Price and Time Value

We ended our previous lesson with a mention of price and time value. In the world of options we also have additional terminology to describe these different situations:

 Time Value: This is the part of the value (premium) of the option, that it has because of “the chance, that in the time left until expiry, it COULD reach the strike price (or in our second example, move even higher up in value).”

 Intrinsic Value: This is the part of the value (premium) of the option, that it has because the price of the underlying already exceeded the strike price. With our 77 strike option, this was zero but with our 73 strike option, this was 2.2 points. Viewed differently, the intrinsic value would be the value you will realise if you exercised your option immediately.

Total Value (Premium): Premium = Intrinsic Value + Time Value

 When you Exercise: You only realise the Intrinsic Value part of the premium!

Out of the Money (OTM): We use this term to describe an option for which the Intrinsic Value part is zero. It only has time value, if exercised right now it would actually be worthless.

 In the Money (ITM): We use this term to describe an option for which the Intrinsic Value part is positive, it already has value, if exercised right now you will get at least something for the option.

 At the Money (ATM): We use this to describe an option that is about to enter into the money, it is right at the point to start building intrinsic value, or it has just moved into the money. In other words, the price of the market is right at – just below, or just above – the strike price of the option.

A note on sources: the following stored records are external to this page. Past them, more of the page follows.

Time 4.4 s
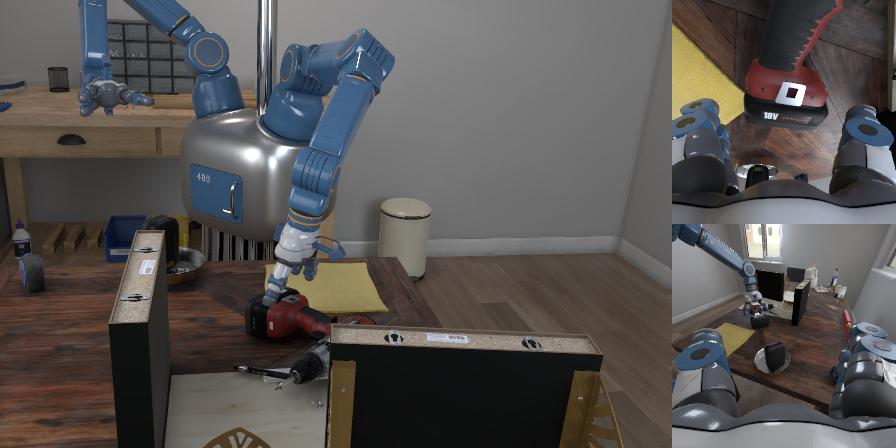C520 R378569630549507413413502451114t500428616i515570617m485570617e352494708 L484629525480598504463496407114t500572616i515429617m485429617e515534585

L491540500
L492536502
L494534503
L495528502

 Far Out the Money (FOTM): “Far” is in the eye of the beholder, what is far for one person might not be far for you. But this term is used to describe an option where there is still a considerable distance between the market price and the option strike price and the market has to move quite a distance before threatening the strike price of the option.

 Deep in the Money (DITM): “Deep”, as above, is in the eye of the beholder. We use this term to describe an option where the price of the underlying has gone far above (below for a Put option) the strike price – there is a lot of Intrinsic Value in the option!

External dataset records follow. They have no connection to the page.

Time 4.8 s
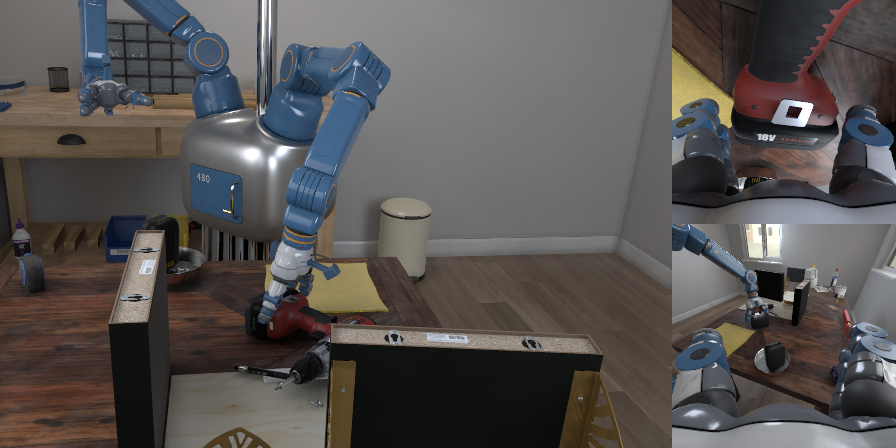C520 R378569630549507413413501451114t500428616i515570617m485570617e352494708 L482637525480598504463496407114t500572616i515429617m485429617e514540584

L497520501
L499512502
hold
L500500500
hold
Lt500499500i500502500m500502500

So when we say – “..an option is moving into the money..” – it is actually a bit misleading. The option’s strike price is fixed, it cannot move anywhere! What IS moving is the underlying price of the market and as the market price starts to go above the strike price (for a call option, below the strike price for a put option), we are saying that the option is moving into the money, in other words, the option is starting to gain some intrinsic value because of the movement of the underlying market.


Note:

1. Time value will ALWAYS exist as long as there is time left for prices to move. It will never be zero but Intrinsic Value will only exist if the price of the underlying exceeds the strike price.

2. When you EXERCISE an option, the only value that you will realise is the Intrinsic Value. THUS NOW, which is better? More value – to sell the option onto someone else or to exercise the option? Perhaps now you will understand why option buyers never exercise, until the last day – they can get more for the option by selling it to someone else than to exercise! (Which is not necessarily the right way to do it, but we’ll discuss that later).